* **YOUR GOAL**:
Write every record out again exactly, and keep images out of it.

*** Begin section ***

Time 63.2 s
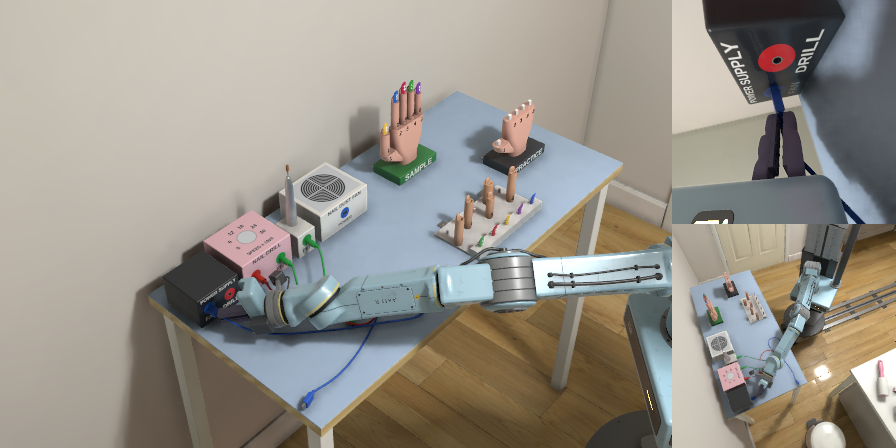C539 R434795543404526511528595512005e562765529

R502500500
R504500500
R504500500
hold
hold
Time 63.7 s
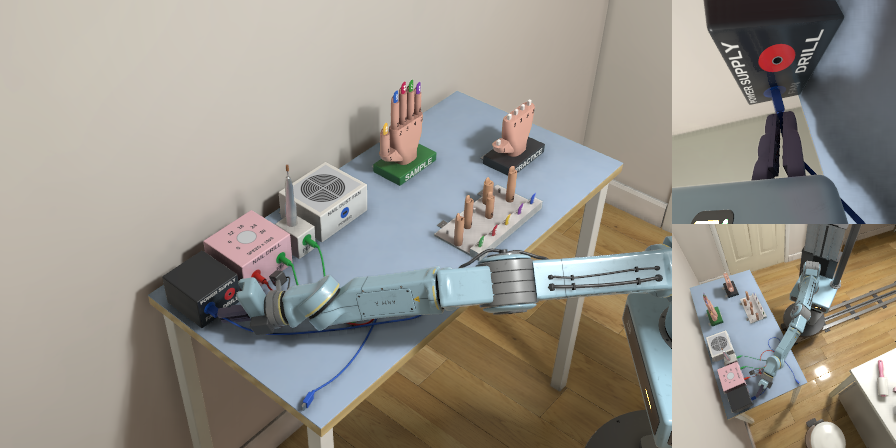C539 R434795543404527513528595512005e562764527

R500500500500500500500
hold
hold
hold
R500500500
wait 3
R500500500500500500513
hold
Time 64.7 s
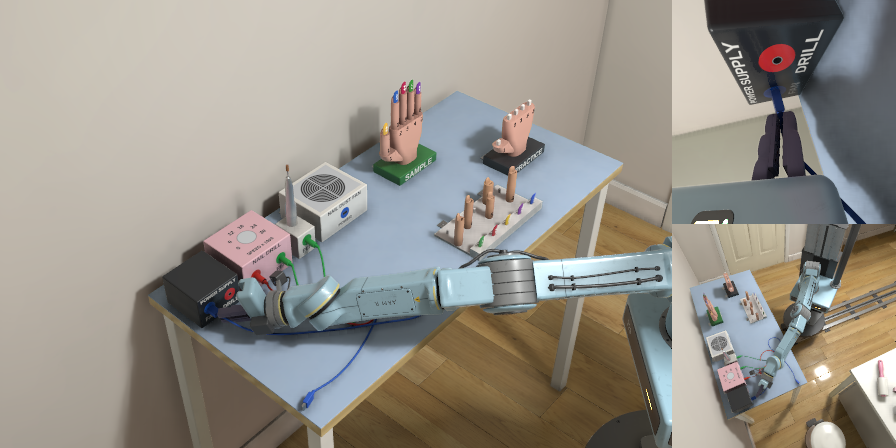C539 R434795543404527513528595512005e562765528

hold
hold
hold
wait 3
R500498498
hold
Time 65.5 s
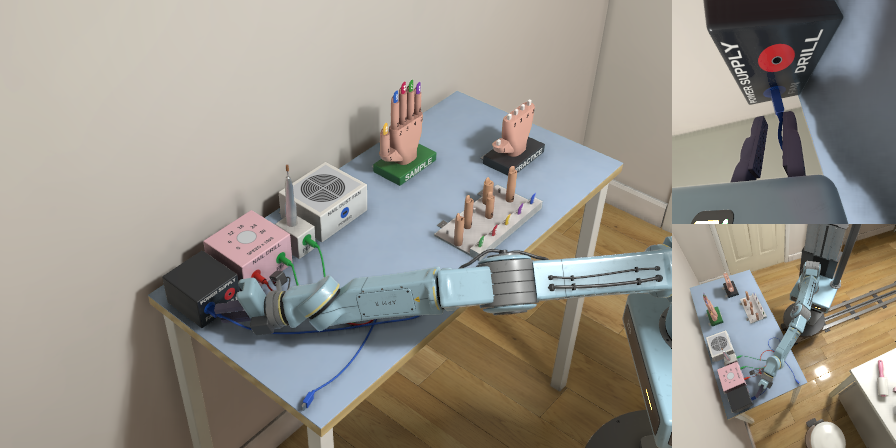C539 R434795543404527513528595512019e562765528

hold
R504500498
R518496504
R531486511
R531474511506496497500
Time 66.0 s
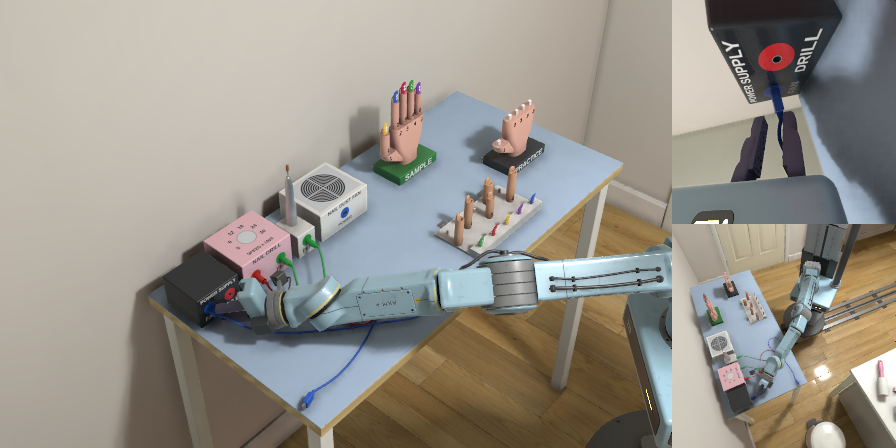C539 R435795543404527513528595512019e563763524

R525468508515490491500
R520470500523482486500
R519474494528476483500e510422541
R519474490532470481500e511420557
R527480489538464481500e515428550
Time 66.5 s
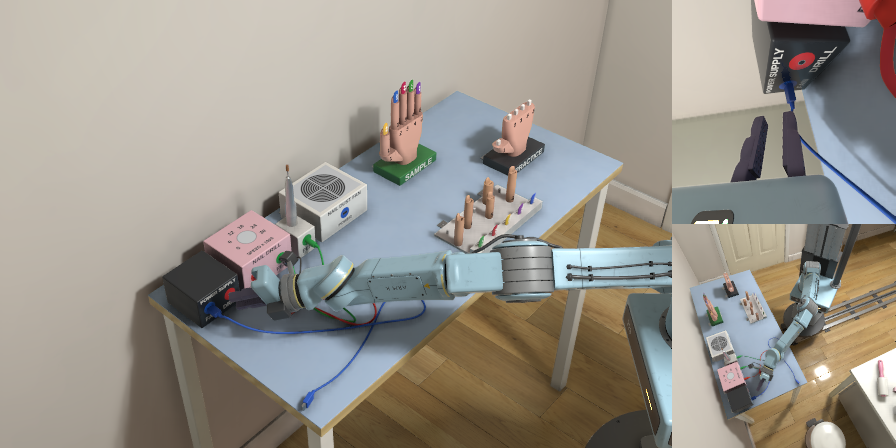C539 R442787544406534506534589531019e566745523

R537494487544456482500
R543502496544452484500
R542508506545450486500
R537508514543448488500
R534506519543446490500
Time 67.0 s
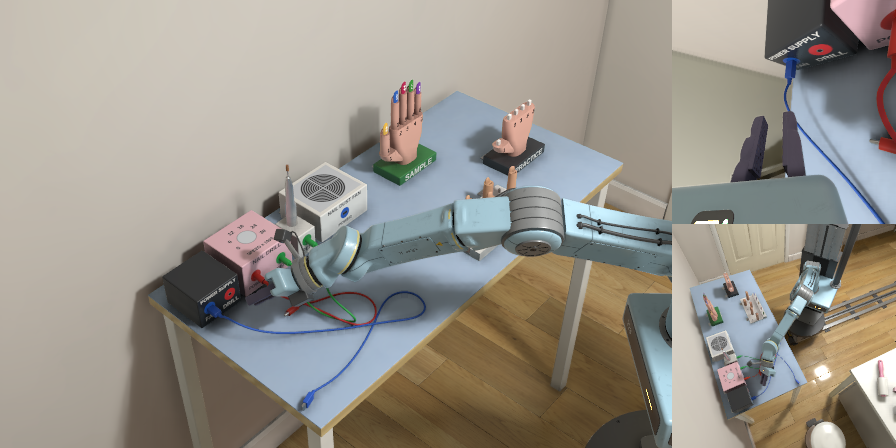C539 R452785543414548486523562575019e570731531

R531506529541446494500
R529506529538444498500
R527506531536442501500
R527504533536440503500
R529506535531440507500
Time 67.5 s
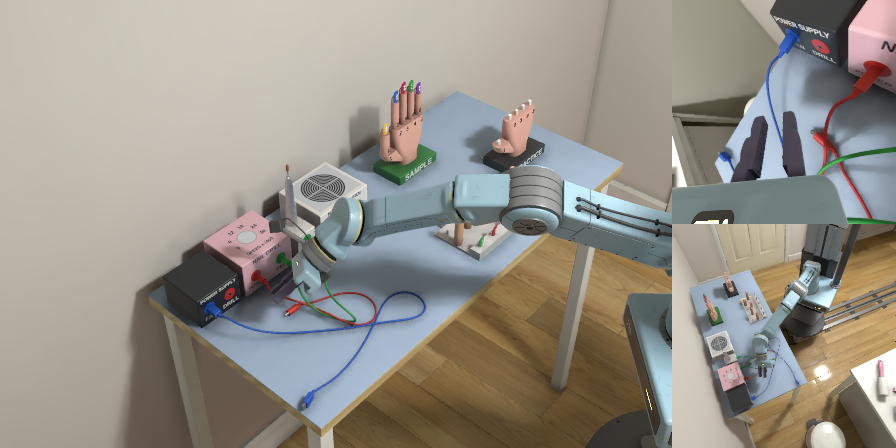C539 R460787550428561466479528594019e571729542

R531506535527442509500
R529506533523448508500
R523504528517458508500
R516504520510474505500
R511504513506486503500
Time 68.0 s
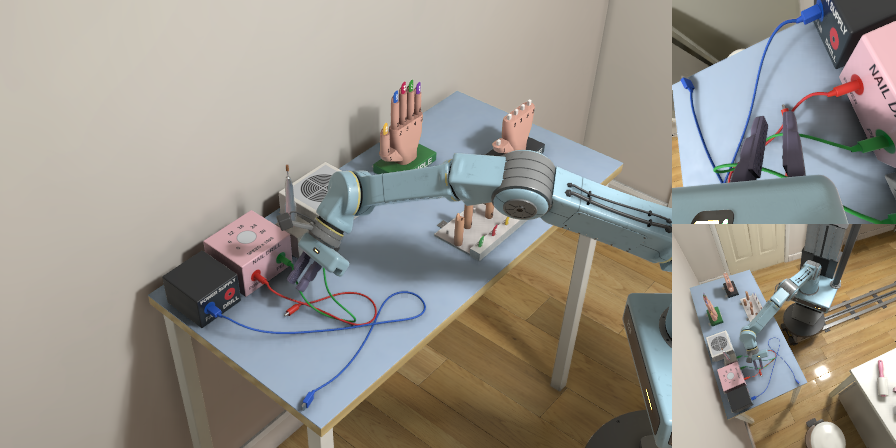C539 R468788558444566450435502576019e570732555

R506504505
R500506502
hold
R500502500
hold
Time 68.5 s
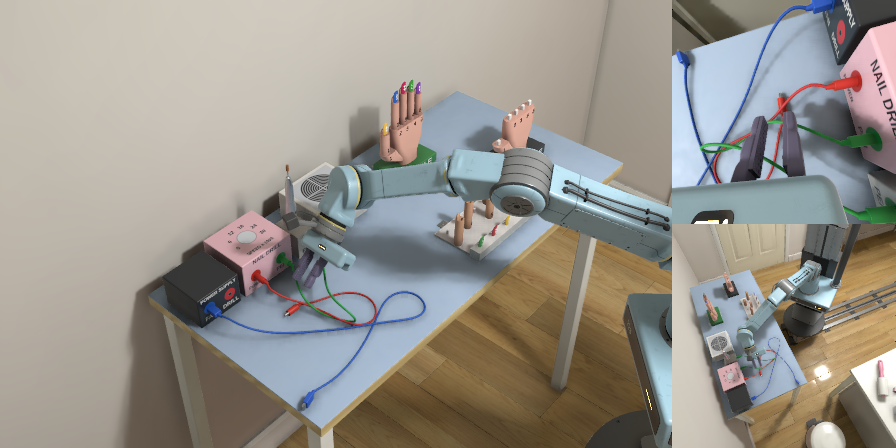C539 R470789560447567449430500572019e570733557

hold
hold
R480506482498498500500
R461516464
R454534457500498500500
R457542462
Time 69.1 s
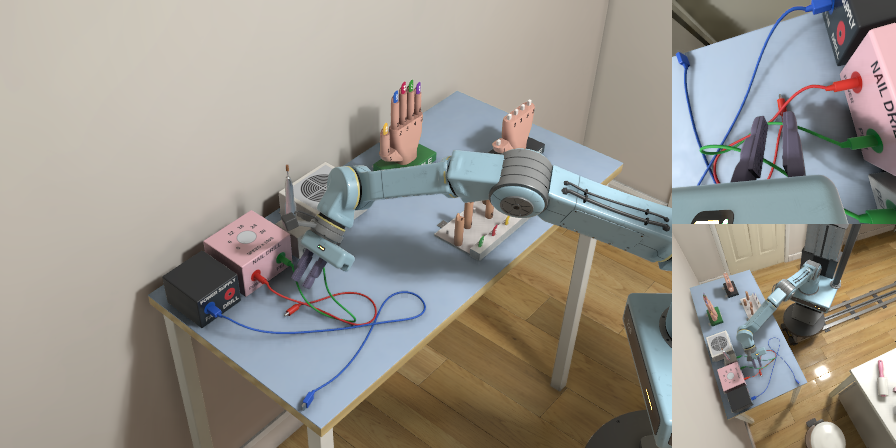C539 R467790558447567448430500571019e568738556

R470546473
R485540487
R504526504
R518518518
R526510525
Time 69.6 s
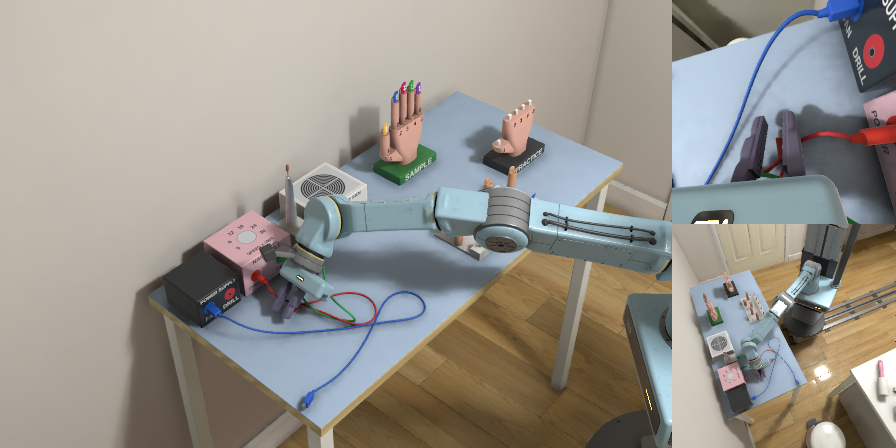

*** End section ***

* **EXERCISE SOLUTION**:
Time 63.2 s
C539 R434795543404526511528595512005e562765529

R502500500
R504500500
R504500500
hold
hold
Time 63.7 s
C539 R434795543404527513528595512005e562764527

R500500500500500500500
hold
hold
hold
R500500500
wait 3
R500500500500500500513
hold
Time 64.7 s
C539 R434795543404527513528595512005e562765528

hold
hold
hold
wait 3
R500498498
hold
Time 65.5 s
C539 R434795543404527513528595512019e562765528

hold
R504500498
R518496504
R531486511
R531474511506496497500
Time 66.0 s
C539 R435795543404527513528595512019e563763524

R525468508515490491500
R520470500523482486500
R519474494528476483500e510422541
R519474490532470481500e511420557
R527480489538464481500e515428550
Time 66.5 s
C539 R442787544406534506534589531019e566745523

R537494487544456482500
R543502496544452484500
R542508506545450486500
R537508514543448488500
R534506519543446490500
Time 67.0 s
C539 R452785543414548486523562575019e570731531

R531506529541446494500
R529506529538444498500
R527506531536442501500
R527504533536440503500
R529506535531440507500
Time 67.5 s
C539 R460787550428561466479528594019e571729542

R531506535527442509500
R529506533523448508500
R523504528517458508500
R516504520510474505500
R511504513506486503500
Time 68.0 s
C539 R468788558444566450435502576019e570732555

R506504505
R500506502
hold
R500502500
hold
Time 68.5 s
C539 R470789560447567449430500572019e570733557

hold
hold
R480506482498498500500
R461516464
R454534457500498500500
R457542462
Time 69.1 s
C539 R467790558447567448430500571019e568738556

R470546473
R485540487
R504526504
R518518518
R526510525
Time 69.6 s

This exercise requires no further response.